Now if I could just produce something...

Sincerely,
Management

Friday, April 4, 2008

Blog Policy

Dear Loyal Followers,

I know you have been dying to know - what the hell is up with Liz's blog? I can answer that in exactly 3 lines:

1. I had a Plone blog hosted here but now its not
2. I never blogged that much in the 1st place
3. Textdrive got bought by Joyent and moved from linux to unix servers (yay), asking me to migrate my blog database (boo) and for the love of money I am just too lazy to migrate the old blog so I'm using a hosted site (blogger) that publishes to my awesome URL (eleddy.com) to continue to provide you with quality not-blogging. Run on sentences are a new feature that you can come to expect from me this time around...

For your convenience, you will not have to update any urls or rss feeds that you never subscribed in the first place. However, to pay for this feature I had to cut some corners so humor is no longer free.

To those looking for the old Plone blog, since most of the content is on PloneWars.com I will not be republishing here unless someone asks politely. New content on Plone will continue to emerge but old content will remain hidden in the Google cache.

I hope you will find these changes amenable to your situation - please direct any requests and/or complaints to human resources aka me.

Sincerely,
Management

3 Click Bug Reporting Policy

Dear Companies that make web software,

As a developer, I know how important it is to get bugs from your users out in "the field", especially all you beta web n.0 site. So, when I come across bugs, I will do my best to let you know what happened in a clear and concise way. However, if I can't find your bug reporting link in 3 clicks, your loss.
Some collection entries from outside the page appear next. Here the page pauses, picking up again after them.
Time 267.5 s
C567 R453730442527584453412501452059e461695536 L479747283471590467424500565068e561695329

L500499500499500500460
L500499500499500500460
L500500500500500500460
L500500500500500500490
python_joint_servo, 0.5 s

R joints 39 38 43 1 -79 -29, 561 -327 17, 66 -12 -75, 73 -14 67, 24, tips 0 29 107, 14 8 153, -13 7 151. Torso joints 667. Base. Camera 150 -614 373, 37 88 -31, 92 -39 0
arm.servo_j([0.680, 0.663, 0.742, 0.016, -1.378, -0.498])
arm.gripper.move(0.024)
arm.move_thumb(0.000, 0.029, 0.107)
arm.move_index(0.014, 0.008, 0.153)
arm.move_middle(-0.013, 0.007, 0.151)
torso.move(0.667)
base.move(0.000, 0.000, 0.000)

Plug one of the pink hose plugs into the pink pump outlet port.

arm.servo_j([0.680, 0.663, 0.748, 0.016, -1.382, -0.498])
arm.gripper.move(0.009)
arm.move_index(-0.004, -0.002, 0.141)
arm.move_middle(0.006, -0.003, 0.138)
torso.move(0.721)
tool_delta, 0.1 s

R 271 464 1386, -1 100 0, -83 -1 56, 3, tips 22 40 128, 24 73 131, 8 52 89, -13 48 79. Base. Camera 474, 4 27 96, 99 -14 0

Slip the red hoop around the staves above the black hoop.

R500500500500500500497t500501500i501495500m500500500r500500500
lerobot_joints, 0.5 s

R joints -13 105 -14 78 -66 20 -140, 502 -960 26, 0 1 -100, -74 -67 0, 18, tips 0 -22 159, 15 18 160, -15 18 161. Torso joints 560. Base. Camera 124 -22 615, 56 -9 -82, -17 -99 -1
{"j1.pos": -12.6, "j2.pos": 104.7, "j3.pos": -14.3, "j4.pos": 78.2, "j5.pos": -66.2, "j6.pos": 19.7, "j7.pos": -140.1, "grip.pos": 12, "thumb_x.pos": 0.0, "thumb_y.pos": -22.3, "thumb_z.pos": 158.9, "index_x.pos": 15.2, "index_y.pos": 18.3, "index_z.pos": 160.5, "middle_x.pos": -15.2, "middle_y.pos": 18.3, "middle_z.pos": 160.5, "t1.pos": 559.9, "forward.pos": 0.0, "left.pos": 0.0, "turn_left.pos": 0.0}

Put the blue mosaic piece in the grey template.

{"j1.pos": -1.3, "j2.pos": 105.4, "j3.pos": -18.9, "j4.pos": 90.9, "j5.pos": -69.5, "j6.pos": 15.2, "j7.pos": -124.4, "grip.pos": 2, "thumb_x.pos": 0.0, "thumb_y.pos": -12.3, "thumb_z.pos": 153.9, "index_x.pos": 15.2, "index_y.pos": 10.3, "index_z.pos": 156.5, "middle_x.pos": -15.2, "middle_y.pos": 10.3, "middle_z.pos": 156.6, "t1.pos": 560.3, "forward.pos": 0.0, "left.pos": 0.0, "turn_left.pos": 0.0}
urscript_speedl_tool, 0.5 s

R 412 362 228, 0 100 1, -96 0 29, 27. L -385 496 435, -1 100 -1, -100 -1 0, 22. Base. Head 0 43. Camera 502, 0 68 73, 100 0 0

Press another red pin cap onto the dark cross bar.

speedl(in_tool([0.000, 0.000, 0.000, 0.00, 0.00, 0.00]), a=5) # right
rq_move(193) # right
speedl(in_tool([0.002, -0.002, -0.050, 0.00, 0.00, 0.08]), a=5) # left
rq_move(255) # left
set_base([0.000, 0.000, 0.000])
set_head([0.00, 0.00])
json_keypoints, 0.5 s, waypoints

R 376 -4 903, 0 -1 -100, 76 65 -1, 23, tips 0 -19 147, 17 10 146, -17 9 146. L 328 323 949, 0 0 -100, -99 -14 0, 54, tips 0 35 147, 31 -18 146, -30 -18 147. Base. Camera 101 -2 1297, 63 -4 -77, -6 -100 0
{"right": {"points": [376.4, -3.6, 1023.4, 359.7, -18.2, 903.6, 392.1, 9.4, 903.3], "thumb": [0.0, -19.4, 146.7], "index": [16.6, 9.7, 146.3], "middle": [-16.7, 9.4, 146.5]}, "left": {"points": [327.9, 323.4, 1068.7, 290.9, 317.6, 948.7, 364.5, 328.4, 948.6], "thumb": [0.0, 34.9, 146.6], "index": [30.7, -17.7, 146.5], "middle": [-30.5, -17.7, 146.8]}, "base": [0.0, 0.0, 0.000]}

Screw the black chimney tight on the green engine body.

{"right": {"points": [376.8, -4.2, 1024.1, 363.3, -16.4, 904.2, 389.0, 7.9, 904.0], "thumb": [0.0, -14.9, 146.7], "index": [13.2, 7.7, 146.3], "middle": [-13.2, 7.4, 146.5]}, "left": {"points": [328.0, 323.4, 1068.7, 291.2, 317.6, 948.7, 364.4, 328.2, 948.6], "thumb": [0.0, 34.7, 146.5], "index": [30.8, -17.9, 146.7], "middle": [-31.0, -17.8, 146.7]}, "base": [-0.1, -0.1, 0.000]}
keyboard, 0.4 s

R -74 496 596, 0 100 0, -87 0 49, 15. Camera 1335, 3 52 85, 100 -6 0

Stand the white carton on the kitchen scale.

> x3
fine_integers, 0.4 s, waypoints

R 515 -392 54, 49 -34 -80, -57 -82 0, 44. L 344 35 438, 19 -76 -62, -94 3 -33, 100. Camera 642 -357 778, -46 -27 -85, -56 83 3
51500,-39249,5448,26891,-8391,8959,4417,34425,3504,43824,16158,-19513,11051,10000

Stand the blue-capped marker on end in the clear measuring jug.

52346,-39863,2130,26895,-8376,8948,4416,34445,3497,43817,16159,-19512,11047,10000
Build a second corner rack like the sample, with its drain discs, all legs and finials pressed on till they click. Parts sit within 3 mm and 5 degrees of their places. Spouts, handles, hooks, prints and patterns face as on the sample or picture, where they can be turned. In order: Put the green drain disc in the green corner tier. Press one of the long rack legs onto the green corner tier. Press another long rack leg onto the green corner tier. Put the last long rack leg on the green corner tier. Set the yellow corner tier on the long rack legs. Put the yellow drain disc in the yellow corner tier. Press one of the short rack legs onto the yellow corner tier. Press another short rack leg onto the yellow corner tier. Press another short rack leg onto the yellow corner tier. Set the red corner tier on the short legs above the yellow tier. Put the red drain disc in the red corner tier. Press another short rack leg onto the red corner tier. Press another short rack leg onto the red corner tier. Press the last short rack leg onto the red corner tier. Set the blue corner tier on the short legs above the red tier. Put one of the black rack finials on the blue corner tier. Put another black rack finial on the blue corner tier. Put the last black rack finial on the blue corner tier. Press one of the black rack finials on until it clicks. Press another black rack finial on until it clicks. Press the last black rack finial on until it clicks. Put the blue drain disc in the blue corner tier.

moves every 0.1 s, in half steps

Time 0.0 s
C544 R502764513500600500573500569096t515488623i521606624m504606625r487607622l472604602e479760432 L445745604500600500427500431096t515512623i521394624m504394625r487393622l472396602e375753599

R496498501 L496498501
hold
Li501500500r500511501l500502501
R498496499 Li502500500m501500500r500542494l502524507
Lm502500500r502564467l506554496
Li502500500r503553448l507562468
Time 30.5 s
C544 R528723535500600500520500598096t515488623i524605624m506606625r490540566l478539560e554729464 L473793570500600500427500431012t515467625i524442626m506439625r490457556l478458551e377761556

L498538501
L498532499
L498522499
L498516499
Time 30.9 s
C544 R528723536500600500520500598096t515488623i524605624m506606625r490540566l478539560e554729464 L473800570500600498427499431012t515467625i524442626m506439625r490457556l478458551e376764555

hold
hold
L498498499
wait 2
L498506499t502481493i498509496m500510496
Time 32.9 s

For example, I was on YouTube today looking for a preview of the "Short Circuit Remake" and when I searched, the title bar says there are 4 results but only 2 were displayed. Hmmm.... that's odd... I should report that. 4 clicks, 2 Help Center searches, and no email address later I gave up. Sorry GooTube, you're outta here!

Why 3 clicks you say? In reality it should be 1: scroll to the bottom of the page and click "Report a Bug". But I'm feeling generous today on the day I make this new policy so congratulations, you have me for 3 clicks.